Some non-tidal wetlands are not adjacent to or connected on the surface to other waters, although they are connected below ground. Two types of isolated wetlands that are unique in the Bay region are “Delmarva Bays” and “pocosins.”
Delmarva Bays (also known as Delmarva Potholes) are shallow, oval-shaped depressions that cover more than 34,500 acres on the Eastern Shore of Maryland, Delaware, and Virginia. They can only be found on the Delmarva Peninsula. There are roughly 5,000,
with most clustered around the Delaware-Maryland border.
Isolated bogs with sandy, peat soils known as “pocosins” (pronounced puh-COE-sins) only exist in the Bay region in southeast Virginia. Although rare in the watershed, they occur along the Atlantic coastal plain all the way down to northern Florida. The word
pocosin comes from the Eastern Algonquian word meaning “swamp on a hill.”
Non-tidal wetlands also include small streams and waterbodies that are not continuously wet all year long, such as ephemeral streams, which only flow after rain or snow; intermittent streams, which only flow at certain times of the year; and vernal pools, which only form in winter and spring.
Why Are Wetlands Important?
Wetlands, often undervalued by humans, are among the most productive, diverse, and important ecosystems in the watershed. They improve water quality, reduce storm damage and flooding, control erosion, provide vital wildlife habitat, and help fight climate change.
Water Quality
Wetlands act as natural filters, protecting groundwater and downstream waters by trapping and treating pollutants, including phosphorus, nitrogen, and sediment. They are often referred to as the watershed’s kidneys, absorbing and cleansing polluted runoff through a complex system of physical, chemical, and biological processes before it enters the Bay.
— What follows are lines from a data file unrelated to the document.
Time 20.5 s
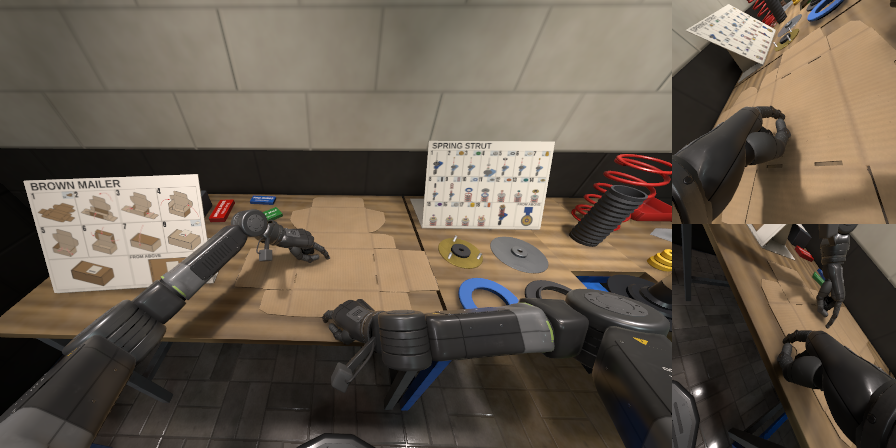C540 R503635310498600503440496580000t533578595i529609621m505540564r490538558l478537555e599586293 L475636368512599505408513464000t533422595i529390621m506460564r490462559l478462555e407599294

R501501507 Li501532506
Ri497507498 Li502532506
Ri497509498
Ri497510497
Reducing Storm Damage and Flooding
Tidal wetlands and inland wetlands absorb the energy of storm surges and overflow due to heavy rains. By absorbing the sudden influx of water, wetlands help protect low-lying communities by reducing flooding, erosion, and property damage during major storms. Losing wetlands can exacerbate the chronic flooding that disproportionately hurts disadvantaged communities, which are more likely to be located on what was once considered marginal land.
Groundwater Recharge and Baseflow Supply to Streams
Nontidal wetlands act as a sponge and absorb water after storm events. This water retention lets water slowly percolate and recharge groundwater aquifers. During dry periods, wetlands may discharge water providing baseflow to streams, which otherwise may run dry. This balance of water flow is critical for healthy watersheds.
Erosion Control
The wide variety of plants, bushes, and trees that grow in wetlands bind the soil, preventing extensive erosion and controlling sediment. In addition, the shoots of wetlands vegetation slow down the flow of water, allowing fine sediment particles to settle, building soil elevation over time.
Wildlife Habitat
Wetlands provide some of the most productive habitat for widely diverse wildlife. Their rich vegetation provides food, shelter, spawning, and nursery areas for fish and shellfish; wintering grounds for migrating waterfowl; and shelter and food for amphibians, reptiles, mammals, and birds.
In the U.S., it is estimated that 90 percent of all recreational fish and shellfish harvested and 75 percent of those commercially harvested depend on wetlands for food or habitat. In the Chesapeake that includes major recreational and commercial fisheries like Atlantic menhaden, rockfish, herring, shad, and bass.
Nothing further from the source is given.